こんにちは、書評家の卯月 鮎です。仕事柄、友だちや知り合いに「何か面白い本教えて!」と言われ、悩むことがよくあります。せっかくなので、なるべくその人が読んで良かったと思える本をオススメしたいのですが、本の好みは千差万別。
“イヤミス”のような後味が悪い展開が好みという人もいれば、ハッピーエンドでなければ絶対イヤという人も多いと思います。ジャンルにしてもファンタジー、SF、ミステリー、純文学……とさまざま。そう考えると、自分にピッタリの本が見つかるというのは奇跡的なことかもしれません。
1万人に本を届けた書店主
今回の新書『一万円選書 北国の小さな本屋が起こした奇跡の物語』(岩田 徹・著/ポプラ新書)の著者・岩田 徹さんは、北海道砂川市の「いわた書店」の店主。お客さんのために1万円分の本を選ぶ独自サービス「一万円選書」で知られています。過去に1万人に本を届けたという岩田さん。選書にはどんな想いが込められているのか、その哲学が語られます。
運命的なマッチングはカルテから
高校卒業後、家業のいわた書店を継いだ岩田さん。90年代以降の出版不況によって経営難に陥った書店を立て直すため、何かできることはないかと常に模索していたといいます。

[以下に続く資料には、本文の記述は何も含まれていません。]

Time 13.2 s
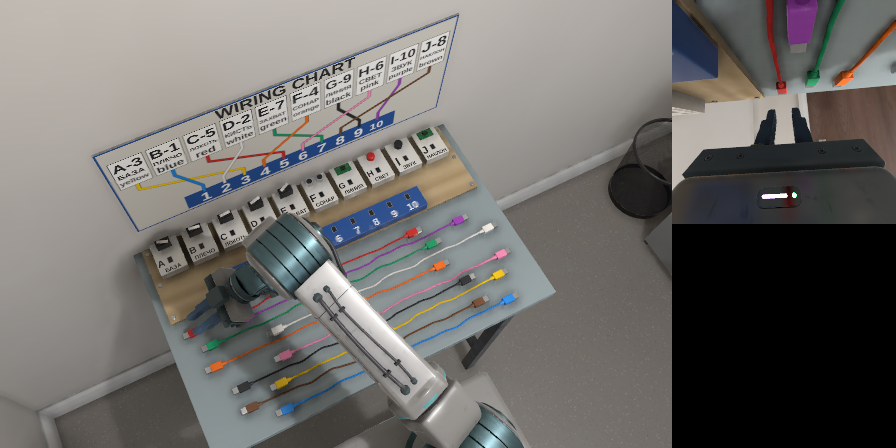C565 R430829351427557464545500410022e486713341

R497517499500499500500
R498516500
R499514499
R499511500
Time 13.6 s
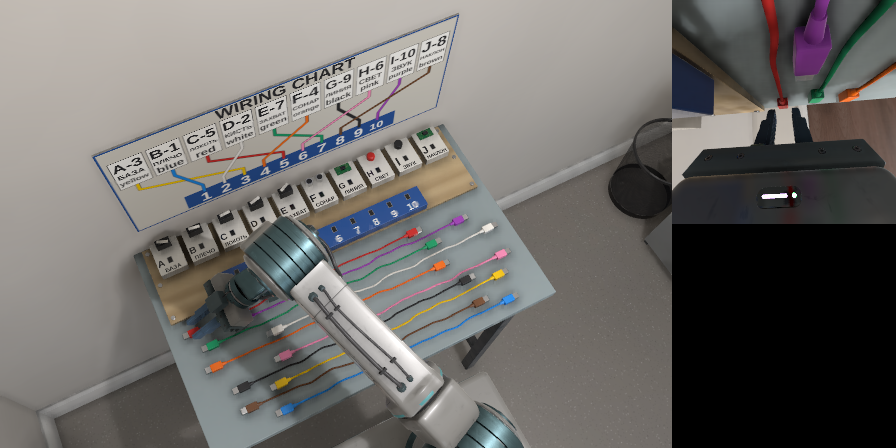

2章「『一万円選書』の極意」では1万円選書を始めたきっかけが語られます。高校の先輩との飲み会で、本が売れない窮状をこぼしていたところ、先輩が「これで、俺に合うおもしろそうな本を見繕って送ってほしい」と1万円を渡してくれました。「これは本屋にとって究極の問いだ」と悩んだ末、先輩の人となりを考えて本を選ぶと「おもしろかった」という言葉とともに、「俺みたいなやつが100人もいたら、本屋の経営も安定するべ」とヒントをもらえたそうです。

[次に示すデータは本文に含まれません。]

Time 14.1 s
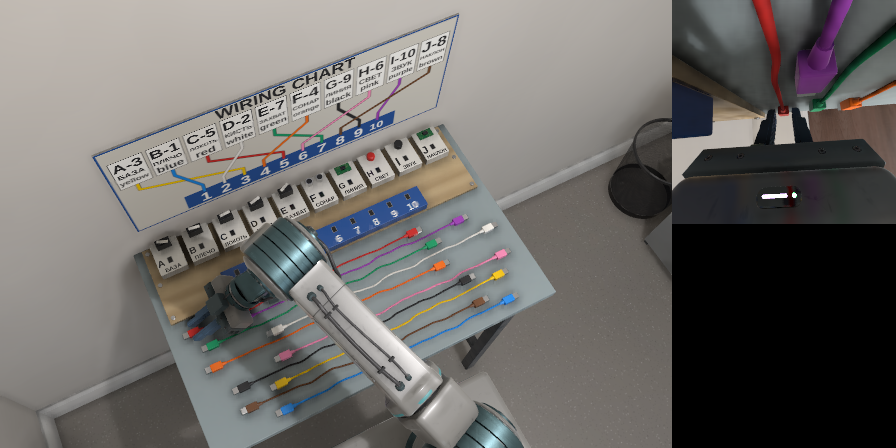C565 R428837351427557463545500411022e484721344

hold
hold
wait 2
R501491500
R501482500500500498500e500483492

こうして2007年から「一万円選書」を始めるも反応は芳しくなく、店を畳もうかと考えていた2014年、テレビ朝日の深夜番組に取材されたのをきっかけにブレイク。今では3000人以上が待つ人気サービスになったのです。
では、どのように選書しているのでしょうか。そこも気になりますよね。岩田さんのやり方は、まずお客さんに「選書カルテ」を書いてもらうことから始まります。「これまで読まれた本で印象に残っている20冊を教えてください」「これまでの人生で嬉しかったこと、苦しかったことは?」「これだけはしない、と決めていることは?」。お客さんはこのカルテを書くために自分の人生と向き合います。もちろん岩田さんも、お客さんのために真剣に集中し、営業日の午後3時~5時は店を閉めて本を選ぶ……。実際に会っているわけではありませんが、人生と人生が交差して本が導き出されているのがわかります。
3章「僕はこうやって本を選ぶ――いわた書店珠玉のブックリスト」には、岩田さんがよく選ぶ本が紹介されています。特に、一番選書しているという本の作者は私も大好きな作家さんでした。人生の岐路・進路に悩んでいるあなたへ、孤独や焦りを抱えているあなたへ、人と比べて嘆くあなたへ……。全部で60冊ほど挙げられています。そのリストは本書を読んでのお楽しみ。ちなみに、私も「仕事に疲れている」という人がいると必ずオススメする小説があります。それはまた別の機会に。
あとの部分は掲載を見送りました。